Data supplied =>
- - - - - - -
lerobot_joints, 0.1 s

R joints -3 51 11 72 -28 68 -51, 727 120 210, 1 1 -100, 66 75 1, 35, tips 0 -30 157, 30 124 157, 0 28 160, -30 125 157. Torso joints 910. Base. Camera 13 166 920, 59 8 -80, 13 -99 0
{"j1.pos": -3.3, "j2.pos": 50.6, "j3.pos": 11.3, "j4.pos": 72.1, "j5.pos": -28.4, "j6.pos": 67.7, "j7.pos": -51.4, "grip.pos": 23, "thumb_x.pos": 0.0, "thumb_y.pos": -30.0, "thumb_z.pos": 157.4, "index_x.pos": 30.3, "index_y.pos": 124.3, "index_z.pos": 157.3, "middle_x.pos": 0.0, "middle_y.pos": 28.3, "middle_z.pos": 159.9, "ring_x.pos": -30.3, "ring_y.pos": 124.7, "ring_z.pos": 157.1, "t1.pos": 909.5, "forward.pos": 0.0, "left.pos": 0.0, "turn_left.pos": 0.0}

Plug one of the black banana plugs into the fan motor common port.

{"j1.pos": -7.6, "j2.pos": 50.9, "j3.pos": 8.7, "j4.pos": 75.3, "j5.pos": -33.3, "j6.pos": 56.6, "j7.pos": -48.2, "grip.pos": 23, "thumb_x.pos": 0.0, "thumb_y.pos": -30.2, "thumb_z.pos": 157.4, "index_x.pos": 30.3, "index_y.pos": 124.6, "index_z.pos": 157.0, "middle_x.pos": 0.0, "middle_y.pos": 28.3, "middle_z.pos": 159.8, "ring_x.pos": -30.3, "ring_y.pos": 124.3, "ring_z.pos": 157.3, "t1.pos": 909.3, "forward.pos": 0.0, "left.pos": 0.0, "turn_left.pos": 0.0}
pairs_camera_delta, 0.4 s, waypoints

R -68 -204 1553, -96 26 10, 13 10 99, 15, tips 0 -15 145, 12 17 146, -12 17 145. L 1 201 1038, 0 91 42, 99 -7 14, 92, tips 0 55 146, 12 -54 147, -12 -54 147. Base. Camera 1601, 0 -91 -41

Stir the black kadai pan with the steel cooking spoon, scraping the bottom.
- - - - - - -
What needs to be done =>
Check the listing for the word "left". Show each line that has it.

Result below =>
{"j1.pos": -3.3, "j2.pos": 50.6, "j3.pos": 11.3, "j4.pos": 72.1, "j5.pos": -28.4, "j6.pos": 67.7, "j7.pos": -51.4, "grip.pos": 23, "thumb_x.pos": 0.0, "thumb_y.pos": -30.0, "thumb_z.pos": 157.4, "index_x.pos": 30.3, "index_y.pos": 124.3, "index_z.pos": 157.3, "middle_x.pos": 0.0, "middle_y.pos": 28.3, "middle_z.pos": 159.9, "ring_x.pos": -30.3, "ring_y.pos": 124.7, "ring_z.pos": 157.1, "t1.pos": 909.5, "forward.pos": 0.0, "left.pos": 0.0, "turn_left.pos": 0.0}
{"j1.pos": -7.6, "j2.pos": 50.9, "j3.pos": 8.7, "j4.pos": 75.3, "j5.pos": -33.3, "j6.pos": 56.6, "j7.pos": -48.2, "grip.pos": 23, "thumb_x.pos": 0.0, "thumb_y.pos": -30.2, "thumb_z.pos": 157.4, "index_x.pos": 30.3, "index_y.pos": 124.6, "index_z.pos": 157.0, "middle_x.pos": 0.0, "middle_y.pos": 28.3, "middle_z.pos": 159.8, "ring_x.pos": -30.3, "ring_y.pos": 124.3, "ring_z.pos": 157.3, "t1.pos": 909.3, "forward.pos": 0.0, "left.pos": 0.0, "turn_left.pos": 0.0}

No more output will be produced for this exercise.